Mi chiedo cosa sia la gentilezza, un dono verso chi amiamo? O un atto d’indiscusso amore verso l’altro? Non sappiamo cosa frulli nella testa di un uomo che decide di eliminare la propria donna, riusciamo a decifrarne la follia omicida solo grazie a cumuli di studi che cercano di spiegare i disagi di una mente corrotta, deviata. Tutto inizia in tenera età, ci dicono gli esperti, intorno ai due anni, quando un bambino deve necessariamente staccarsi dalla propria madre. Lui ha bisogno di identificarsi nel suo genere, e lasciare il rapporto simbiotico con la genitrice diventa una necessità. È proprio lì che avviene il cambio, un attimo che decide il futuro dell’uomo che sarà.

Dopo l’ennesimo atto di violenza di genere, mi chiedo se il film sceneggiato e diretto da Paola Cortellesi, non sia la prova legittima di un delicato archibugio, diretto a sputare fuoco senza spargere i semi della violenza, assemblato per illuminare gli angoli reconditi della violenza, unica ferita aperta in cui le donne hanno gettato il cuore. Dopo decenni di soprusi siamo riuscite ad arginare i fiumi neri? Quelli in cui annegavano le speranze, o meglio la serena voglia di vivere.

Nel film C’è ancora domani, scomparirà persino il colore, un quadro color seppia dipinge il dramma di una donna, che interpreta nel secondo dopoguerra, la schiava condizione di sottomissione a leggi e codici non scritti, in cui si leggeva un solo articolo: violenza.

In un anonimo cortile di un quartiere popolare della capitale, si condividono gli stralci di vite tese alla sopravvivenza, manca tutto, il diritto alla privacy è in sostanza inesistente, cibo, vestiti, accessori, formano un carico di assenza inaccettabile. La guerra ha macerato i frutti nati dagli sforzi di chi ha alimentato il progressivo avanzare della Resistenza, restituendo macerie e dolore.

Nel buio di quelle casupole si continua a recitare una commedia senza nome, gli affetti sono ridotti a un lumicino, e l’estremo machismo esistente fa il resto.

La lotta di Delia, personaggio chiave del film, domina la scena, lei diventa la fonte primaria di un processo di rivalsa che, sebbene parta da lontano, riguarda oggi tutte noi.

Il profilo grottesco del racconto cinematografato, concede grazia e leggerezza, senza smussare gli angoli di un triangolo costituito da arroganza – abuso – denigrazione.

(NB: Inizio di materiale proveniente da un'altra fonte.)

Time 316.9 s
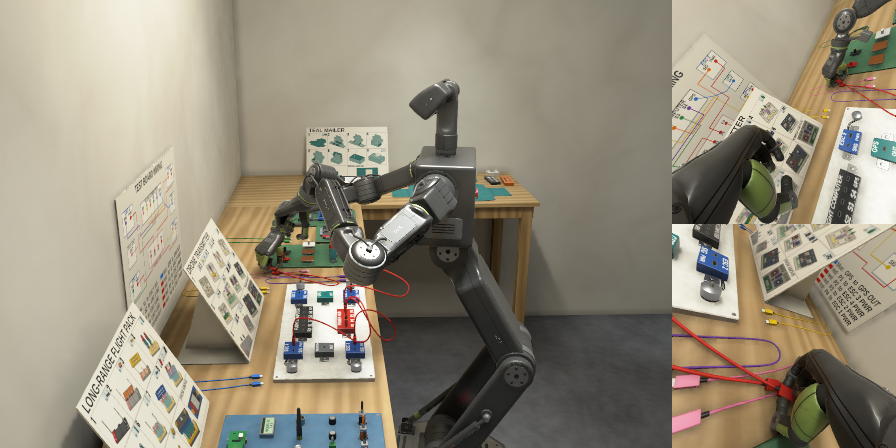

Il finale racchiude le già citate acque in cui erano annegate le donne, restituendo i corpi di ognuna di loro, asciugando le membra e permettendo di raggiungere la chimera, il sogno, la fede di una vita migliore.

Tutto ciò stride con la morte dell’ennesima vittima di femminicidio, inconsapevole giovane testimone di un processo di smaterializzazione dei sentimenti buoni, sostituito da un brutale senso di onnipotenza.

Ciao Giulia.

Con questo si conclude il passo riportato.